3. ファクトベース(セマンティック記憶)

ファクトベースは事実・知識・ルールの永続的な記録層だ。顧客情報、企業ポリシー、プロダクト仕様など、変更頻度が低く検索されやすい情報に最適である。構造化・非構造化情報の両方に対応でき、複数エージェント間での共有も容易だ。

class FactStore:
    def __init__(self, db_connection):
        self.db = db_connection
    
    def store_fact(self, category, key, value, metadata=None):
        fact = {
            "category": category,
            "key": key,
            "value": value,
            "metadata": metadata or {}
        }
        self.db.insert("facts", fact)
    
    def query_fact(self, category, key):
        result = self.db.query(
            "facts",
            where={"category": category, "key": key}
        )
        return result[0]["value"] if result else None
    
    def get_facts_by_category(self, category):
        # カテゴリーごとに関連ファクトを一括取得
        return self.db.query("facts", where={"category": category})
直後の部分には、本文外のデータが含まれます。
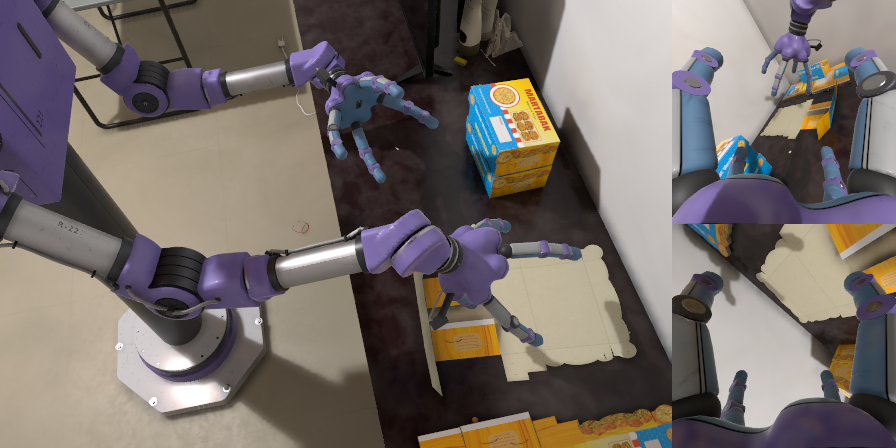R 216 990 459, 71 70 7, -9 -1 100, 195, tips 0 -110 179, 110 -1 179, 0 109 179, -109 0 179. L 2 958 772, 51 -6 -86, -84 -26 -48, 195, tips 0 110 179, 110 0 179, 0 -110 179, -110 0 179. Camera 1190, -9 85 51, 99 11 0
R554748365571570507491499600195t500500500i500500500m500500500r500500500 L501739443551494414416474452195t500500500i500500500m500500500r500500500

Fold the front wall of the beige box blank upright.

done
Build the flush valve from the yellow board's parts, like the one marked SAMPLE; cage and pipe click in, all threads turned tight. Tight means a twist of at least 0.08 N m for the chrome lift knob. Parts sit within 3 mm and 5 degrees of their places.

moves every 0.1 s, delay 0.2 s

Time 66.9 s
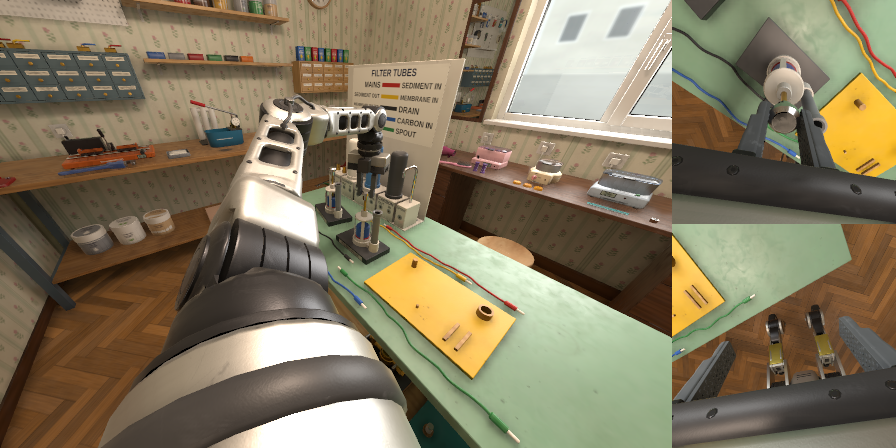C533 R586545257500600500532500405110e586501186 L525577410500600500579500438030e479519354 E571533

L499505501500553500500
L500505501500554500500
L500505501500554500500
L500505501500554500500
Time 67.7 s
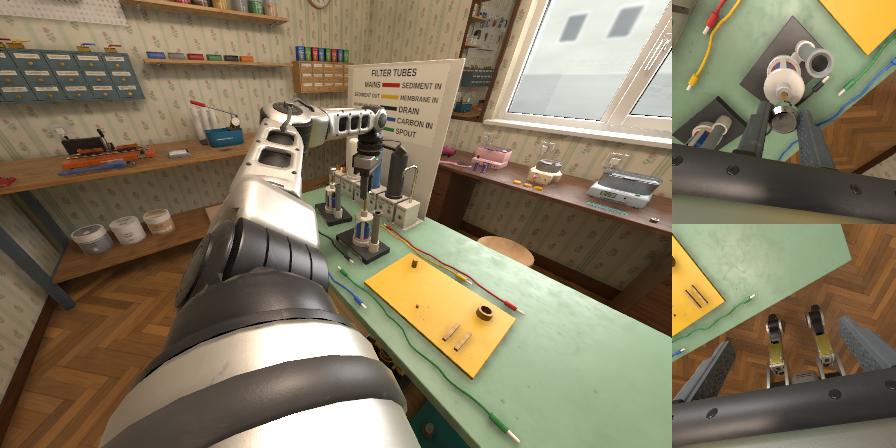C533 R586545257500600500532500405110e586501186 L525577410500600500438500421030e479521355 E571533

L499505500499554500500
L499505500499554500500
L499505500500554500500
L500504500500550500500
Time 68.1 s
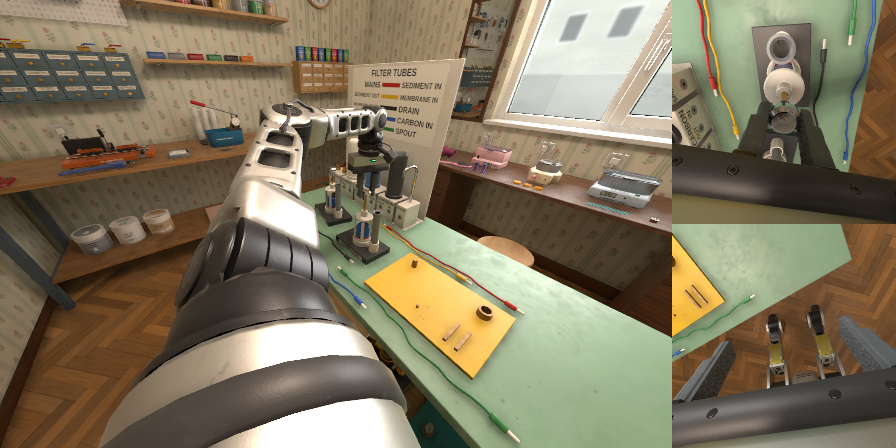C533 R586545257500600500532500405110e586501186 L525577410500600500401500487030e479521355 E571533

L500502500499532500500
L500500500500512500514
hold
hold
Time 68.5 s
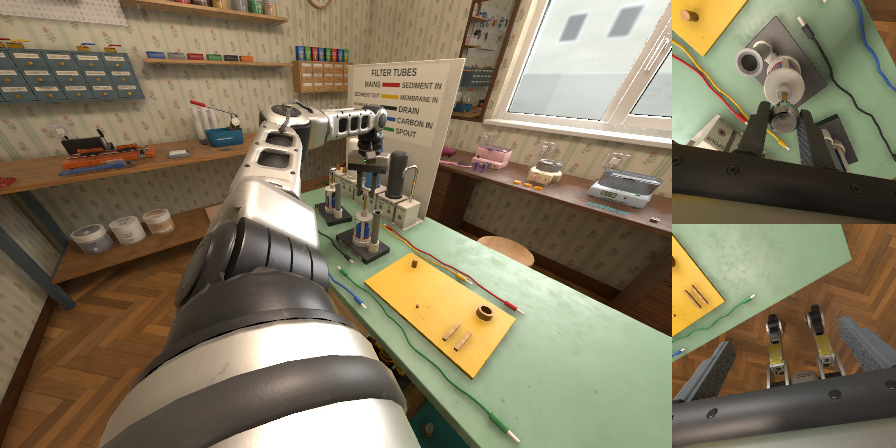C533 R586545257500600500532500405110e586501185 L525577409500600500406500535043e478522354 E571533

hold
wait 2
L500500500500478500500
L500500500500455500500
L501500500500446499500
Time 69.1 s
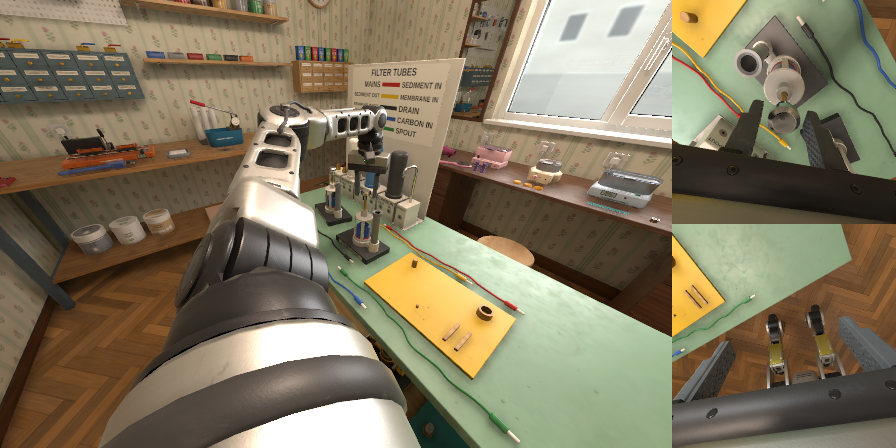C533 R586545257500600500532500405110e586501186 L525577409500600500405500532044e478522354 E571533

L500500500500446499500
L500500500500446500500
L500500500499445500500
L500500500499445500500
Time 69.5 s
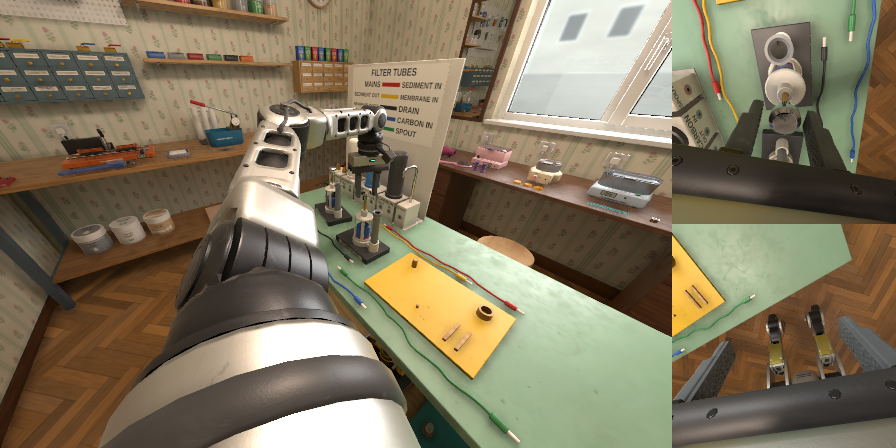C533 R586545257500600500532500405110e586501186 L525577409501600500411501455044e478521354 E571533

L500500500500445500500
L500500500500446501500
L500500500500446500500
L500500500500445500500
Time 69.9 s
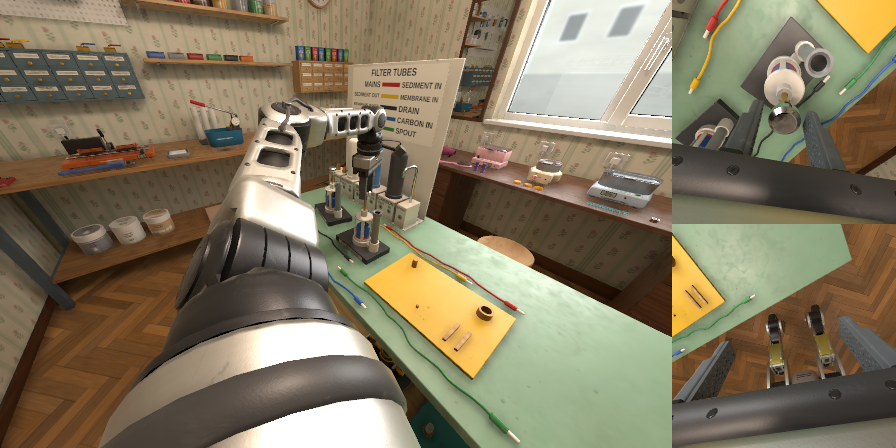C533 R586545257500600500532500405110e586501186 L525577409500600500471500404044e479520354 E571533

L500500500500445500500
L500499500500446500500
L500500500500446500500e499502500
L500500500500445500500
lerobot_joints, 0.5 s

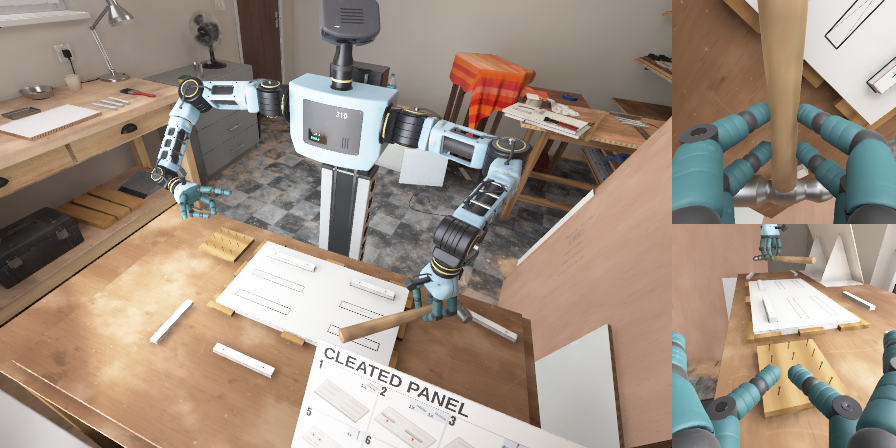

複数エージェント間で判断の一貫性を保つには、ファクトストアが唯一の情報源として機能する必要がある。

3つの記憶を統合する設計

現場実装では、3つの記憶レイヤーを明確に役割分担させることが欠かせない。

記憶検索の流れ

ユーザー入力

【短期】コンテキストウィンドウを確認

【長期】類似の過去タスク履歴を検索

【ファクト】必要な知識・ルールを取得

意思決定&実行

具体例:カスタマーサポートエージェント

ユーザーから「以前の注文について質問があります」という連絡が来たとしよう。

  1. 短期メモリが今回の会話の流れを把握する
  2. 長期メモリからこのユーザーの過去の問い合わせ処理を検索し、解決方法を参考にする
  3. ファクトストアで現在の返金ポリシーと商品のサポート対象期間を確認する

3つを組み合わせることで、エージェントは一貫性を保ちながら個別対応ができるようになる。

実装時の注意点

トレードオフ1:レイテンシ vs 精度

短期メモリは高速だが精度に欠ける場合がある。長期・ファクトベース検索は正確だが遅延が増す。ユースケースに応じた設計を求められる。

トレードオフ2:保持 vs プライバシー

エピソード記憶の保持期間を定めないと、個人情報やセンシティブなデータが際限なく蓄積される。定期的なクリーンアップ戦略を組み込む必要がある。

トレードオフ3:更新頻度 vs コスト

ファクトストアを常に最新に保つのはコストがかかる。変更頻度と更新タイミングを事前に定義しておくことが重要だ。

さらに詳しく学ぶなら

AIエージェントの設計・実装をより詳しく学びたい方は、Zenn Bookの『AIエージェントが自律稼働するまで』をご覧ください。記憶設計に加えて、マルチステップの推論、エラーハンドリング、スケーリング戦略など、実運用に必要な全体像を解説しています。

まとめ

AIエージェントの記憶はコンテキストウィンドウだけでは成り立たない。短期・長期・ファクトベースの3レイヤーを意識的に設計することで、真に自律稼働するエージェントが実現する。短期メモリでリアルタイム性を確保し、長期メモリで学習と改善を積み重ね、ファクトベースで判断の一貫性を保つ。3つの役割分担を明確にしたエージェント設計が、本番環境での信頼性向上につながる。